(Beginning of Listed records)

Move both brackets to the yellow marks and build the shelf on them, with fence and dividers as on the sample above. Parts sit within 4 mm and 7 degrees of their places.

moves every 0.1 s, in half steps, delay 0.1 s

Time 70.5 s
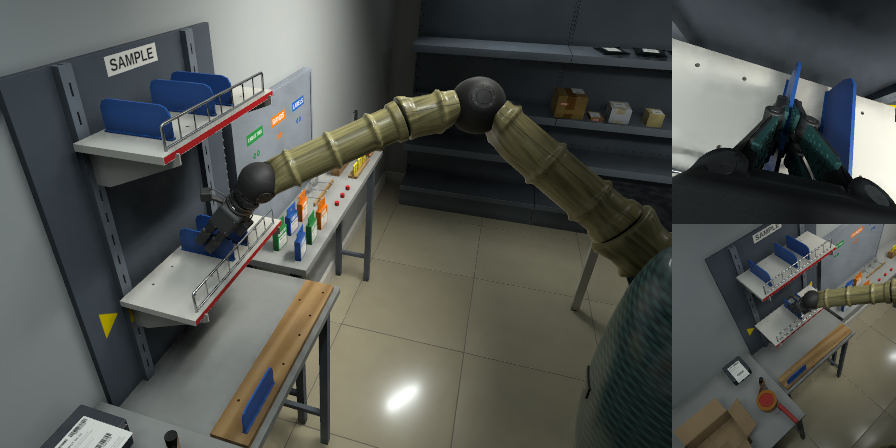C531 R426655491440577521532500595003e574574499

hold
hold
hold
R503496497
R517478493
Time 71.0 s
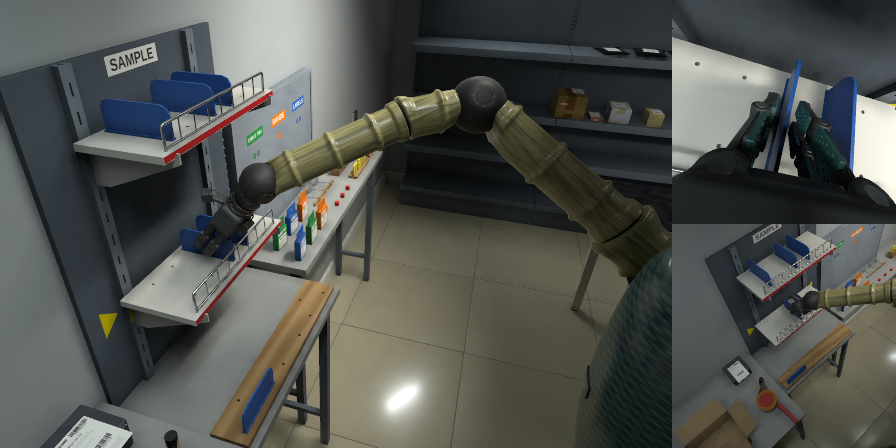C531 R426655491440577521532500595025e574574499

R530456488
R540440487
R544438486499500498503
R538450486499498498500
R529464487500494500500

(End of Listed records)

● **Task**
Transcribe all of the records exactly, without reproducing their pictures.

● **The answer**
Move both brackets to the yellow marks and build the shelf on them, with fence and dividers as on the sample above. Parts sit within 4 mm and 7 degrees of their places.

moves every 0.1 s, in half steps, delay 0.1 s

Time 70.5 s
C531 R426655491440577521532500595003e574574499

hold
hold
hold
R503496497
R517478493
Time 71.0 s
C531 R426655491440577521532500595025e574574499

R530456488
R540440487
R544438486499500498503
R538450486499498498500
R529464487500494500500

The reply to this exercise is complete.